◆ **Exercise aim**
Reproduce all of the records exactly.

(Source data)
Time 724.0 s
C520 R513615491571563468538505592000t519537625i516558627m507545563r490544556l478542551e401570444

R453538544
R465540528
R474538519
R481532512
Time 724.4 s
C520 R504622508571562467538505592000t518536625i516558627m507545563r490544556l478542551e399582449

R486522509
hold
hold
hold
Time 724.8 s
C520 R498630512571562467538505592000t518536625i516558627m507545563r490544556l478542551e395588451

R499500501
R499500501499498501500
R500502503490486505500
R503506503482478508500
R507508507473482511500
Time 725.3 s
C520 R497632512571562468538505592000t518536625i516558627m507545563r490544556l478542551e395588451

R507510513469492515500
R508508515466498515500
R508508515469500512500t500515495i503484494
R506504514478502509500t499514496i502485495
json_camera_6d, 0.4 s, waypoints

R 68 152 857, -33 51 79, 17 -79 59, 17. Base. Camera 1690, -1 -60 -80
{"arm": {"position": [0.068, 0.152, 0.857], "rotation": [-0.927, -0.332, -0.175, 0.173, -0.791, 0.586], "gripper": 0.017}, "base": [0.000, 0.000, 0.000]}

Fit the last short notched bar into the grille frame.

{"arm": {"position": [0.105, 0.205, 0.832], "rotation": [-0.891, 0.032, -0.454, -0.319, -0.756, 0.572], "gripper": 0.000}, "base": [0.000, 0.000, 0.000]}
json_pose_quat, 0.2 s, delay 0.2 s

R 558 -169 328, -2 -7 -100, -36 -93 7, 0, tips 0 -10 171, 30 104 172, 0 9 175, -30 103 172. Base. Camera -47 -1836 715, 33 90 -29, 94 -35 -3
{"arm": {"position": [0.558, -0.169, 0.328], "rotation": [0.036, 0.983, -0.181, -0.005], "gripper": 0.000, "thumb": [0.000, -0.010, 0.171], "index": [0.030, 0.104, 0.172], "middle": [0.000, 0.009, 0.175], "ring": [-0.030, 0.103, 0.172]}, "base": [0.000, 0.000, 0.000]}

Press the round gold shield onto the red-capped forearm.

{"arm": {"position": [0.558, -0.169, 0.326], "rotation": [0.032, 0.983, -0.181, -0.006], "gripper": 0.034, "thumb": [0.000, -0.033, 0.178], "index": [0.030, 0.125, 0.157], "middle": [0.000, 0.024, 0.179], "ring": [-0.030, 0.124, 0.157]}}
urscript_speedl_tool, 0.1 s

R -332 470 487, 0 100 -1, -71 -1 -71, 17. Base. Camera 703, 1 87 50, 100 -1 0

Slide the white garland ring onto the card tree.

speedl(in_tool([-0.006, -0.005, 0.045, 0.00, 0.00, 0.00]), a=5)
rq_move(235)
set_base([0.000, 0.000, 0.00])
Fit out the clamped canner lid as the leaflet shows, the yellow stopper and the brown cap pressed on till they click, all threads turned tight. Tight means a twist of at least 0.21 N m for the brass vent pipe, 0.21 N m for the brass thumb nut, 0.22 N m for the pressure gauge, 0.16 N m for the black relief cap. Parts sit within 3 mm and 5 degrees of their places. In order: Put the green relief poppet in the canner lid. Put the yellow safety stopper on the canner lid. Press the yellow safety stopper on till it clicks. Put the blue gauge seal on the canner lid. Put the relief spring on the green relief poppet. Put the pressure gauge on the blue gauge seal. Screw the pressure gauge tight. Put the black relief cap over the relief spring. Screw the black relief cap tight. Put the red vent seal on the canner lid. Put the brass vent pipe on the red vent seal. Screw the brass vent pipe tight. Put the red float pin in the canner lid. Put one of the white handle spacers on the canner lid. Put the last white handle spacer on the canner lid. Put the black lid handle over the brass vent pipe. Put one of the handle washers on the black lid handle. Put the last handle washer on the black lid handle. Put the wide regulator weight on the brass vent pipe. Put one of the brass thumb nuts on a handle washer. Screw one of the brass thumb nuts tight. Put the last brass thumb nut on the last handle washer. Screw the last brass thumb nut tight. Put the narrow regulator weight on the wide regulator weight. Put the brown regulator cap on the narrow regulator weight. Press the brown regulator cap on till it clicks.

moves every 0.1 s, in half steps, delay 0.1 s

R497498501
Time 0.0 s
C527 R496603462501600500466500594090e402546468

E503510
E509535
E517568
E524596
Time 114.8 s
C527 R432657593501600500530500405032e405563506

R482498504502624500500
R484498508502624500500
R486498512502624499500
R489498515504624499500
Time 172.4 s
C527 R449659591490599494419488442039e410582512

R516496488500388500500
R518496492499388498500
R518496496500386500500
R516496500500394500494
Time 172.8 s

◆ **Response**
Time 724.0 s
C520 R513615491571563468538505592000t519537625i516558627m507545563r490544556l478542551e401570444

R453538544
R465540528
R474538519
R481532512
Time 724.4 s
C520 R504622508571562467538505592000t518536625i516558627m507545563r490544556l478542551e399582449

R486522509
hold
hold
hold
Time 724.8 s
C520 R498630512571562467538505592000t518536625i516558627m507545563r490544556l478542551e395588451

R499500501
R499500501499498501500
R500502503490486505500
R503506503482478508500
R507508507473482511500
Time 725.3 s
C520 R497632512571562468538505592000t518536625i516558627m507545563r490544556l478542551e395588451

R507510513469492515500
R508508515466498515500
R508508515469500512500t500515495i503484494
R506504514478502509500t499514496i502485495
json_camera_6d, 0.4 s, waypoints

R 68 152 857, -33 51 79, 17 -79 59, 17. Base. Camera 1690, -1 -60 -80
{"arm": {"position": [0.068, 0.152, 0.857], "rotation": [-0.927, -0.332, -0.175, 0.173, -0.791, 0.586], "gripper": 0.017}, "base": [0.000, 0.000, 0.000]}

Fit the last short notched bar into the grille frame.

{"arm": {"position": [0.105, 0.205, 0.832], "rotation": [-0.891, 0.032, -0.454, -0.319, -0.756, 0.572], "gripper": 0.000}, "base": [0.000, 0.000, 0.000]}
json_pose_quat, 0.2 s, delay 0.2 s

R 558 -169 328, -2 -7 -100, -36 -93 7, 0, tips 0 -10 171, 30 104 172, 0 9 175, -30 103 172. Base. Camera -47 -1836 715, 33 90 -29, 94 -35 -3
{"arm": {"position": [0.558, -0.169, 0.328], "rotation": [0.036, 0.983, -0.181, -0.005], "gripper": 0.000, "thumb": [0.000, -0.010, 0.171], "index": [0.030, 0.104, 0.172], "middle": [0.000, 0.009, 0.175], "ring": [-0.030, 0.103, 0.172]}, "base": [0.000, 0.000, 0.000]}

Press the round gold shield onto the red-capped forearm.

{"arm": {"position": [0.558, -0.169, 0.326], "rotation": [0.032, 0.983, -0.181, -0.006], "gripper": 0.034, "thumb": [0.000, -0.033, 0.178], "index": [0.030, 0.125, 0.157], "middle": [0.000, 0.024, 0.179], "ring": [-0.030, 0.124, 0.157]}}
urscript_speedl_tool, 0.1 s

R -332 470 487, 0 100 -1, -71 -1 -71, 17. Base. Camera 703, 1 87 50, 100 -1 0

Slide the white garland ring onto the card tree.

speedl(in_tool([-0.006, -0.005, 0.045, 0.00, 0.00, 0.00]), a=5)
rq_move(235)
set_base([0.000, 0.000, 0.00])
Fit out the clamped canner lid as the leaflet shows, the yellow stopper and the brown cap pressed on till they click, all threads turned tight. Tight means a twist of at least 0.21 N m for the brass vent pipe, 0.21 N m for the brass thumb nut, 0.22 N m for the pressure gauge, 0.16 N m for the black relief cap. Parts sit within 3 mm and 5 degrees of their places. In order: Put the green relief poppet in the canner lid. Put the yellow safety stopper on the canner lid. Press the yellow safety stopper on till it clicks. Put the blue gauge seal on the canner lid. Put the relief spring on the green relief poppet. Put the pressure gauge on the blue gauge seal. Screw the pressure gauge tight. Put the black relief cap over the relief spring. Screw the black relief cap tight. Put the red vent seal on the canner lid. Put the brass vent pipe on the red vent seal. Screw the brass vent pipe tight. Put the red float pin in the canner lid. Put one of the white handle spacers on the canner lid. Put the last white handle spacer on the canner lid. Put the black lid handle over the brass vent pipe. Put one of the handle washers on the black lid handle. Put the last handle washer on the black lid handle. Put the wide regulator weight on the brass vent pipe. Put one of the brass thumb nuts on a handle washer. Screw one of the brass thumb nuts tight. Put the last brass thumb nut on the last handle washer. Screw the last brass thumb nut tight. Put the narrow regulator weight on the wide regulator weight. Put the brown regulator cap on the narrow regulator weight. Press the brown regulator cap on till it clicks.

moves every 0.1 s, in half steps, delay 0.1 s

R497498501
Time 0.0 s
C527 R496603462501600500466500594090e402546468

E503510
E509535
E517568
E524596
Time 114.8 s
C527 R432657593501600500530500405032e405563506

R482498504502624500500
R484498508502624500500
R486498512502624499500
R489498515504624499500
Time 172.4 s
C527 R449659591490599494419488442039e410582512

R516496488500388500500
R518496492499388498500
R518496496500386500500
R516496500500394500494
Time 172.8 s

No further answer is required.